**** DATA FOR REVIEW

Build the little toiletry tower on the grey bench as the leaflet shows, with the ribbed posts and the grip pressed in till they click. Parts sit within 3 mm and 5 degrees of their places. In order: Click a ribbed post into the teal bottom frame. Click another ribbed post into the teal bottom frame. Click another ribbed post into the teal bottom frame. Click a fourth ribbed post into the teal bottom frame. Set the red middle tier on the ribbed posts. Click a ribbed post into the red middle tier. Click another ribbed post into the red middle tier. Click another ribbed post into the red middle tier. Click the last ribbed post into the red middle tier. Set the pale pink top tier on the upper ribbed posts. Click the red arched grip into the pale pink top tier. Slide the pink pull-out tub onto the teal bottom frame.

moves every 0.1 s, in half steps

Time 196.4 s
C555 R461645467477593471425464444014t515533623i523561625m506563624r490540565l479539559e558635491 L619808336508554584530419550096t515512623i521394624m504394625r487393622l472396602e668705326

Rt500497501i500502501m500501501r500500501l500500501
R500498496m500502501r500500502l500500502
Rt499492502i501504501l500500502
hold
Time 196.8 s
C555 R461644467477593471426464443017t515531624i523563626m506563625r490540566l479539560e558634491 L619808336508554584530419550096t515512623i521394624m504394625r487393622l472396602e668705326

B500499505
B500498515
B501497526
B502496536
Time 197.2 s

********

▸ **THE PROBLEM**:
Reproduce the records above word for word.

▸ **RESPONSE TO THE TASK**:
Build the little toiletry tower on the grey bench as the leaflet shows, with the ribbed posts and the grip pressed in till they click. Parts sit within 3 mm and 5 degrees of their places. In order: Click a ribbed post into the teal bottom frame. Click another ribbed post into the teal bottom frame. Click another ribbed post into the teal bottom frame. Click a fourth ribbed post into the teal bottom frame. Set the red middle tier on the ribbed posts. Click a ribbed post into the red middle tier. Click another ribbed post into the red middle tier. Click another ribbed post into the red middle tier. Click the last ribbed post into the red middle tier. Set the pale pink top tier on the upper ribbed posts. Click the red arched grip into the pale pink top tier. Slide the pink pull-out tub onto the teal bottom frame.

moves every 0.1 s, in half steps

Time 196.4 s
C555 R461645467477593471425464444014t515533623i523561625m506563624r490540565l479539559e558635491 L619808336508554584530419550096t515512623i521394624m504394625r487393622l472396602e668705326

Rt500497501i500502501m500501501r500500501l500500501
R500498496m500502501r500500502l500500502
Rt499492502i501504501l500500502
hold
Time 196.8 s
C555 R461644467477593471426464443017t515531624i523563626m506563625r490540566l479539560e558634491 L619808336508554584530419550096t515512623i521394624m504394625r487393622l472396602e668705326

B500499505
B500498515
B501497526
B502496536
Time 197.2 s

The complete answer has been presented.